The road is created using Canvas with a dynamic number of lanes.
- The number of lanes is determined and the lane split based on the given number by linear interpolation.
- Linear interpolation:
/**
* Find linear Interpolation - in another word we ask the function to give us the point between A and B depends on t
* t - actually is the percentage of how the return number is far from A
* EX. if t == 0 then the return value is A ==> A + (B - A)*0 = A
* if t == 1 then the return value is B ==> A + (B - A)*1 = A + B - A = B
* @param {number} A - left point
* @param {number} B - right point
* @param {double} t - the ration between left and right point
* @returns {double} - the linear interpolation between A and B
*/
function linearInterpolation(A, B, t) {
return A + (B - A) * t;
} We build a simple car model with 5 rays upfront (as an initial value, you can customize that). These rays will detect cars and road borders.
- It has a certain length and spread in which it tries to detect the obstacle.
- Each of them has its reading so that it is displayed on it in a different color and also stored for use.
Any damage that occurs to the car is monitored by checking if there is any intersection between the car and any other obstacle and if the car is damaged, stop immediately.

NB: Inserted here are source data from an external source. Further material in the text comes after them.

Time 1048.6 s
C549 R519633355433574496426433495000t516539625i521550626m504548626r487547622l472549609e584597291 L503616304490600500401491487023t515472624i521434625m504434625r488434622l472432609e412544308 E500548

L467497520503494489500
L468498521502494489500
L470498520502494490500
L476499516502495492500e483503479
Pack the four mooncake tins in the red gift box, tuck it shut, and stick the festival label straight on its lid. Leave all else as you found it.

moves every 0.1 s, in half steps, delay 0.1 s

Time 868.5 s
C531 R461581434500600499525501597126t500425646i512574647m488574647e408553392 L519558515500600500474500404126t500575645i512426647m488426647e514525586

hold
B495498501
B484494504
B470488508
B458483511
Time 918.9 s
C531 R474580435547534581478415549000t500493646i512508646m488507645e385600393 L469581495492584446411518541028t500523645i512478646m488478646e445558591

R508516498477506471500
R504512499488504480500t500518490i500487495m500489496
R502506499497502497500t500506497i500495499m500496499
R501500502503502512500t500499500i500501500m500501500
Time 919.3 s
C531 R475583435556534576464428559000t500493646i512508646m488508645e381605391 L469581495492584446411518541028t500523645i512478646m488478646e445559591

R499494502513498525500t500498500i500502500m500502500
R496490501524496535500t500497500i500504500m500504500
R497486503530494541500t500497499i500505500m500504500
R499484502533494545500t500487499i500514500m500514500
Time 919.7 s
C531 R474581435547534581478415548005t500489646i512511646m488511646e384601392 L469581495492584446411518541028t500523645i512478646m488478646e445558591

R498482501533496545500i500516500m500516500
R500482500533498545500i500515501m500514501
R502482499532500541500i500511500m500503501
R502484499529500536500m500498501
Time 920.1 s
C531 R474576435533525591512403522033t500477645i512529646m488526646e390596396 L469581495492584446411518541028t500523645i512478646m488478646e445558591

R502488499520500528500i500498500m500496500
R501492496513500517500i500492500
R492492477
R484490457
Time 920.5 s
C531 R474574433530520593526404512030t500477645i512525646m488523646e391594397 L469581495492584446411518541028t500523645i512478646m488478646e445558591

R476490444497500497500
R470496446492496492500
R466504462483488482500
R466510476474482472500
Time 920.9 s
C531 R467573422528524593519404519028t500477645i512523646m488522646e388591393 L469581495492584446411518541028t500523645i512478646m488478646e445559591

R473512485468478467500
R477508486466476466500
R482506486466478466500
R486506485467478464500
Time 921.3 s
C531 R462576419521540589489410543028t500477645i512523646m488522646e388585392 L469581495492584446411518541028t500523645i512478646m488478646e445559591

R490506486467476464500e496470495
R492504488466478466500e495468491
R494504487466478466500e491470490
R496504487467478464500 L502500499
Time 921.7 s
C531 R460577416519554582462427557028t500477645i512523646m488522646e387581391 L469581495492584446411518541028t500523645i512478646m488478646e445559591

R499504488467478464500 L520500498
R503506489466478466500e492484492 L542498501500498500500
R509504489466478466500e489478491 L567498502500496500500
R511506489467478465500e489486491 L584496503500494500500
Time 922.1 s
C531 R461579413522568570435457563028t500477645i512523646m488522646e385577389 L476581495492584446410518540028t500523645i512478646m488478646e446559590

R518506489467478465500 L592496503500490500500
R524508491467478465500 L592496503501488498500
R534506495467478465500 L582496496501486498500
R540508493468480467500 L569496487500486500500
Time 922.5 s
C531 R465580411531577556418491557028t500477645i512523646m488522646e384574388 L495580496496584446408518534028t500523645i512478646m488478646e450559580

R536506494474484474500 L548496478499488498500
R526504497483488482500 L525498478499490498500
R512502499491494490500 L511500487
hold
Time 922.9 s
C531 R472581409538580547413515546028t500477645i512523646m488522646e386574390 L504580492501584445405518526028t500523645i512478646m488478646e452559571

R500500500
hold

- This intersection is checked by Intersection of Polygons:
/**
* Method help to find if there is an intersection between two polygon by check if there intersection
* between sides segments of the two polygon
* @param {array} poly1 - array of corner coordinates
* @param {array} poly2 - array of corner coordinates
* @returns {boolean} - true if there is intersection between two polygon, false otherwise
*/
function polysIntersect(poly1, poly2) {
for (let i = 0; i < poly1.length; i++) {
for (let j = 0; j < poly2.length; j++) {
const touch = getIntersection(
poly1[i],
poly1[(i + 1) % poly1.length],
poly2[j],
poly2[(j + 1) % poly2.length]
);
if (touch) {
return true;
}
}
}
return false;
}Traffic is represented by creating multiple cars as a dummy car moving forward.
Our architecture of ANN is typical one fully connected layers [multi-layer Perceptron]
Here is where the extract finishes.